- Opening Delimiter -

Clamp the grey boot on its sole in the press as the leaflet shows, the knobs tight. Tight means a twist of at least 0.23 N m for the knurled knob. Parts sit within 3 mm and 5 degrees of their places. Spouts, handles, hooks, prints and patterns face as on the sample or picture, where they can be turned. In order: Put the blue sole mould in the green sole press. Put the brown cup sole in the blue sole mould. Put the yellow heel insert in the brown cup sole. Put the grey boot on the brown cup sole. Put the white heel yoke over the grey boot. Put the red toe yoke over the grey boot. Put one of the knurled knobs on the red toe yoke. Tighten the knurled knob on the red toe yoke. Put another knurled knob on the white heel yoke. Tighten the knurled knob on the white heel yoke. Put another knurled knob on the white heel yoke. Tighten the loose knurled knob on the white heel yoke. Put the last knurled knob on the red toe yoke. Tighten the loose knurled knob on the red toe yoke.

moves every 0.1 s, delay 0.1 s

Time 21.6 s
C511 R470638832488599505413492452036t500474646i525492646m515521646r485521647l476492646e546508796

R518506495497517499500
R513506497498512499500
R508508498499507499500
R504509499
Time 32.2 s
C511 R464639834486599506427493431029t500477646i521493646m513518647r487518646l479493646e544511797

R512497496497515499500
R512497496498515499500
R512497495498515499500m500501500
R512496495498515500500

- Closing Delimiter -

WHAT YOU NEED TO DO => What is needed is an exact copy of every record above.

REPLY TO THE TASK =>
Clamp the grey boot on its sole in the press as the leaflet shows, the knobs tight. Tight means a twist of at least 0.23 N m for the knurled knob. Parts sit within 3 mm and 5 degrees of their places. Spouts, handles, hooks, prints and patterns face as on the sample or picture, where they can be turned. In order: Put the blue sole mould in the green sole press. Put the brown cup sole in the blue sole mould. Put the yellow heel insert in the brown cup sole. Put the grey boot on the brown cup sole. Put the white heel yoke over the grey boot. Put the red toe yoke over the grey boot. Put one of the knurled knobs on the red toe yoke. Tighten the knurled knob on the red toe yoke. Put another knurled knob on the white heel yoke. Tighten the knurled knob on the white heel yoke. Put another knurled knob on the white heel yoke. Tighten the loose knurled knob on the white heel yoke. Put the last knurled knob on the red toe yoke. Tighten the loose knurled knob on the red toe yoke.

moves every 0.1 s, delay 0.1 s

Time 21.6 s
C511 R470638832488599505413492452036t500474646i525492646m515521646r485521647l476492646e546508796

R518506495497517499500
R513506497498512499500
R508508498499507499500
R504509499
Time 32.2 s
C511 R464639834486599506427493431029t500477646i521493646m513518647r487518646l479493646e544511797

R512497496497515499500
R512497496498515499500
R512497495498515499500m500501500
R512496495498515500500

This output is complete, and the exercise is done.